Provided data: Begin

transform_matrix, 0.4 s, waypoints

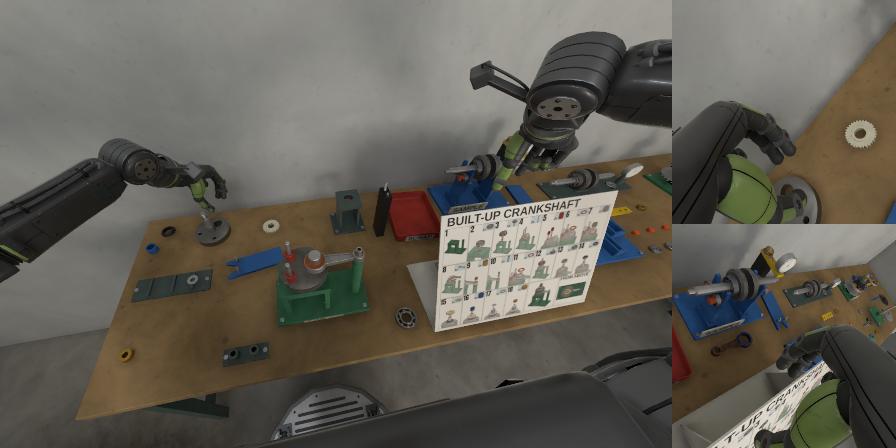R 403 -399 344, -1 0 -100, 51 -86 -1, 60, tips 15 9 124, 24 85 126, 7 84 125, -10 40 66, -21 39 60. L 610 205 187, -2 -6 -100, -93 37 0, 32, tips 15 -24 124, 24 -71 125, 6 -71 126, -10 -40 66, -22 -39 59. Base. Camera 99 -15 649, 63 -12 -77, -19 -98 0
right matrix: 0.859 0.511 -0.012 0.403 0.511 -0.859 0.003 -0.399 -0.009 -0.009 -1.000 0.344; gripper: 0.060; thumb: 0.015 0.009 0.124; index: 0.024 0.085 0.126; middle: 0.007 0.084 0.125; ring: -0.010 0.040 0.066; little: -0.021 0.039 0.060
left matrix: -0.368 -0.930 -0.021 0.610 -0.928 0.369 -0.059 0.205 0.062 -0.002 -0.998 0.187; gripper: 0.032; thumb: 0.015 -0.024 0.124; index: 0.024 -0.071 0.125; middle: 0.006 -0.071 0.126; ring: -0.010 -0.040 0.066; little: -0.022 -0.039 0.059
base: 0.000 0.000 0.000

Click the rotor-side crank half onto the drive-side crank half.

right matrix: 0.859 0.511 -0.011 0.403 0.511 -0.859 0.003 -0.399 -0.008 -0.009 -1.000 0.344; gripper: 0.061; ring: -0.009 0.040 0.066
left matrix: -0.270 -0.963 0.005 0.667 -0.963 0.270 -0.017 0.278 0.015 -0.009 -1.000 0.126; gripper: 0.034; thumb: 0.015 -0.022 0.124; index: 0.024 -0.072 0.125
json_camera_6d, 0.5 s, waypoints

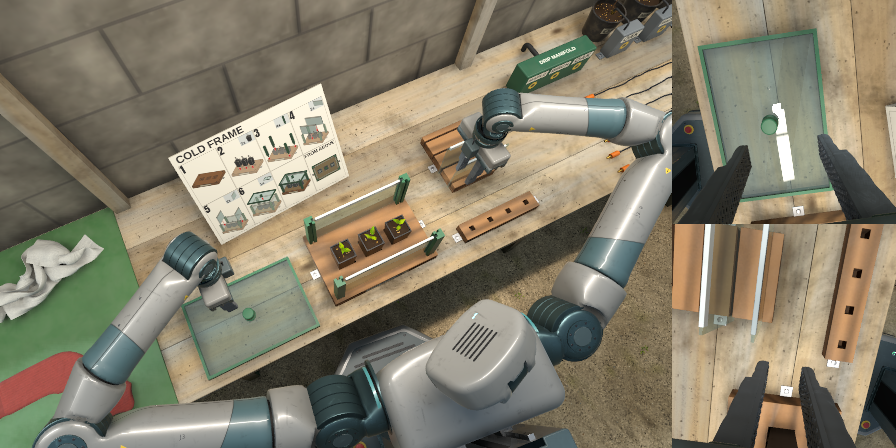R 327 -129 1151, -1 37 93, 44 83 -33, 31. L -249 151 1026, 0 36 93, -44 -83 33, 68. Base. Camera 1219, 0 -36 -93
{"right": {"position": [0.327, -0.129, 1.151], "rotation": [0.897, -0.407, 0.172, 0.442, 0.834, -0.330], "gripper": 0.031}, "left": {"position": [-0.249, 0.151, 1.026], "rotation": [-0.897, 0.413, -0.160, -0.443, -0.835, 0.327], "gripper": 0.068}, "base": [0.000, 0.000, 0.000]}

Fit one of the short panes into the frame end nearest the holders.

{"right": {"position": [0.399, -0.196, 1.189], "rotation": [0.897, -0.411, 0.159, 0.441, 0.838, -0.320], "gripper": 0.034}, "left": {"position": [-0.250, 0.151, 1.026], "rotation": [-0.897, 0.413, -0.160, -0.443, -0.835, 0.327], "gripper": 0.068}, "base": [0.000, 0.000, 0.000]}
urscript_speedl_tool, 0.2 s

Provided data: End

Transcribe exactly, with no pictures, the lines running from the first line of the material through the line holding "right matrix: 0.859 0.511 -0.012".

transform_matrix, 0.4 s, waypoints

R 403 -399 344, -1 0 -100, 51 -86 -1, 60, tips 15 9 124, 24 85 126, 7 84 125, -10 40 66, -21 39 60. L 610 205 187, -2 -6 -100, -93 37 0, 32, tips 15 -24 124, 24 -71 125, 6 -71 126, -10 -40 66, -22 -39 59. Base. Camera 99 -15 649, 63 -12 -77, -19 -98 0
right matrix: 0.859 0.511 -0.012 0.403 0.511 -0.859 0.003 -0.399 -0.009 -0.009 -1.000 0.344; gripper: 0.060; thumb: 0.015 0.009 0.124; index: 0.024 0.085 0.126; middle: 0.007 0.084 0.125; ring: -0.010 0.040 0.066; little: -0.021 0.039 0.060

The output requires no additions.